Personas como ésas no hay muchas. La mayoría de los habitantes de esta tierra trabaja para ganarse la vida, trabaja porque tiene que trabajar. No son ellos mis­mos quienes con pasión eligen su trabajo, son las circunstancias de la vida las que eligen por ellos. El trabajo que no gusta, el que aburre, valorado sólo porque, incluso siendo desagradable y aburrido, no es accesible para todos, es uno de los peores infortunios humanos. Y no parece que los siglos que vienen vayan a traer algún cambio feliz.
Así me permito decir que, si bien les quito a los poetas el monopolio de la inspi­ración, los incluyo, de todos modos, en el pequeño grupo de los favorecidos por el destino.

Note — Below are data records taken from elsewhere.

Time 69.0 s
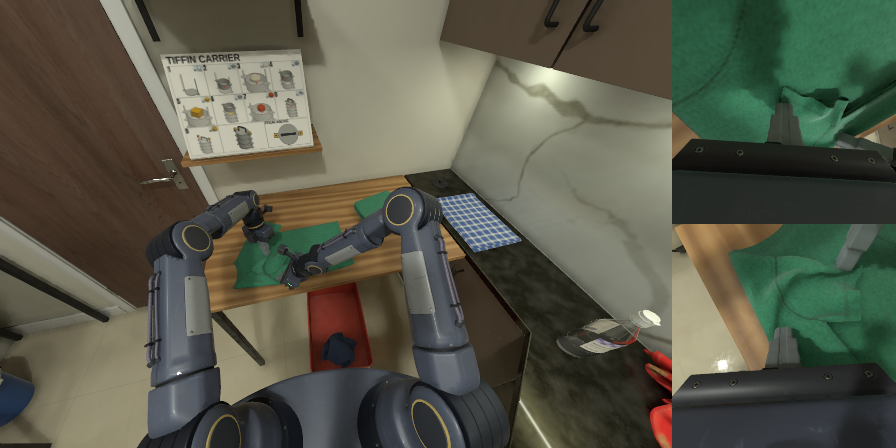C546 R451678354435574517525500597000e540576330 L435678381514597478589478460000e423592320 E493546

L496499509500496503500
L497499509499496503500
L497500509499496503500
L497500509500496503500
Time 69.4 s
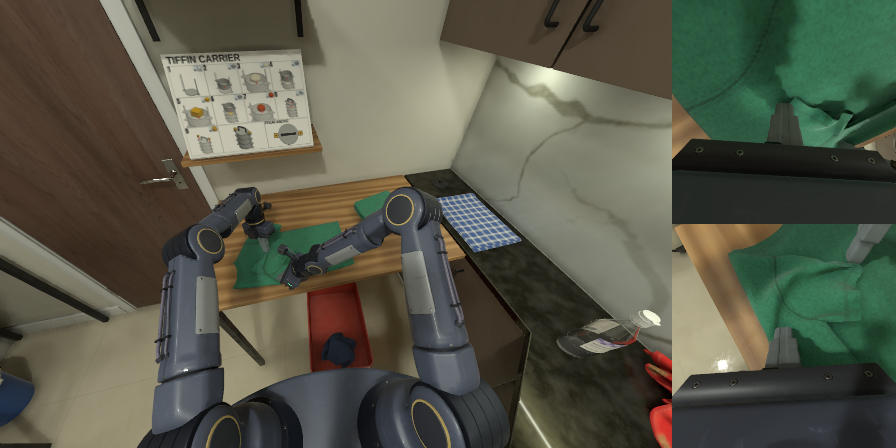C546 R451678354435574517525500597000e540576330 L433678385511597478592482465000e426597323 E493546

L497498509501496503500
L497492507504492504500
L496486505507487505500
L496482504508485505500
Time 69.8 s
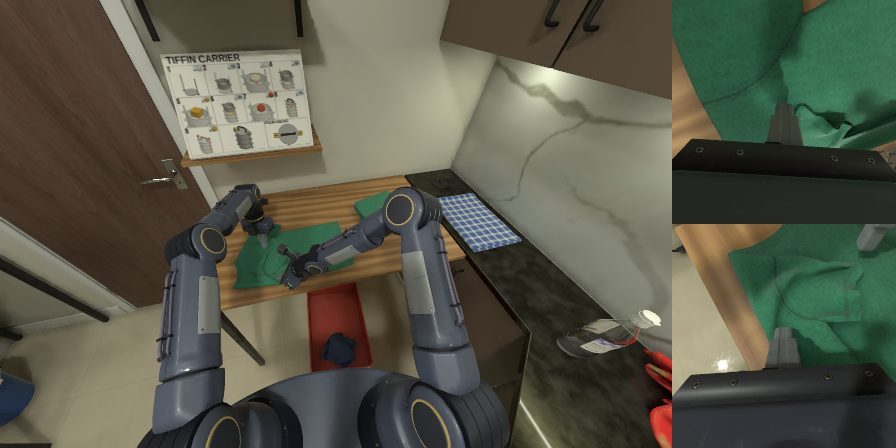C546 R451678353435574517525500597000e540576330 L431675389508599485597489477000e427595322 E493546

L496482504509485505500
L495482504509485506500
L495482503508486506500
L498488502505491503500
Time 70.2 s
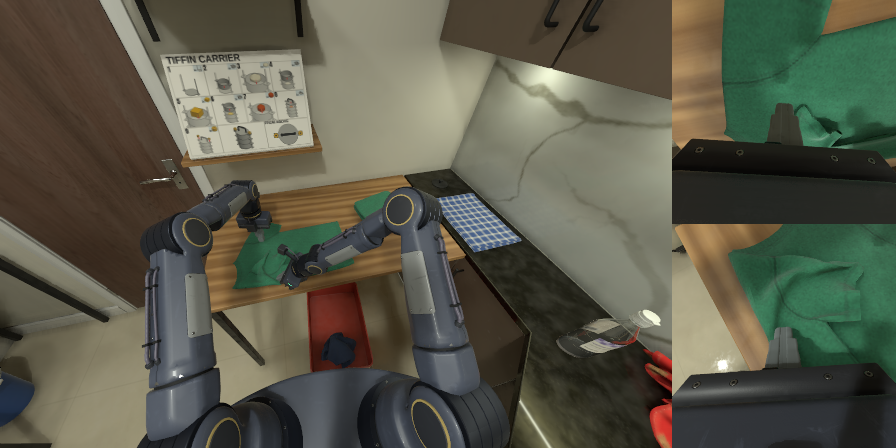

En este punto, sin embargo, pueden despertarse dudas en el oyente. A los más diversos verdugos, dictadores, fanáticos, demagogos, que luchan por el poder con ayuda de unas pocas consignas, pero repetida a gritos, también les gusta su trabajo y también lo realizan con ingenio. Claro que sí, pero ellos “saben”. Saben, y lo que saben les basta de una vez para siempre. No se interesan en nada más, porque eso podría debilitar la fuerza de sus argumentos. Y cualquier saber que no provoca nuevas preguntas se convierte muy pronto en algo muerto, pierde la temperatura que propicia la vida. Los casos más extremos, los que se conocen bien tanto por la historia antigua como por la moderna, son capaces de ser letales para las sociedades.
Por eso tengo en tan alta estima dos pequeñas palabras: “no sé”. Pequeñas pero con potentes alas. Que nos ensanchan los horizontes hacia territorios que se si­túan dentro de nosotros mismos y hacia extensiones en las que cuelga nuestra menguada tierra. Si Isaac Newton no se hubiera dicho “no sé”, las manzanas del jardín hubieran podido caer ante sus ojos como granizo y él, en el mejor de los casos, se habría inclinado a recogerlas para comérselas con apetito.
Si mi compatriota Maria Sklodowska-Curie no se hubiese dicho “no sé”, probable­mente se hubiera convertido en profesora de química en un pensionado de seño­ritas de buena familia y en este trabajo, por otra parte respetable, habría transcu­rrido su vida. Pero ella se dijo “no sé”, y fueron exactamente estas dos palabras las que la condujeron, y no una sino dos veces, a Estocolmo, donde se galardona con el Premio Nobel a las personas de espíritu inquieto en constante búsqueda.



Discurso de recepción del Premio Nobel. Estocolmo, 1996.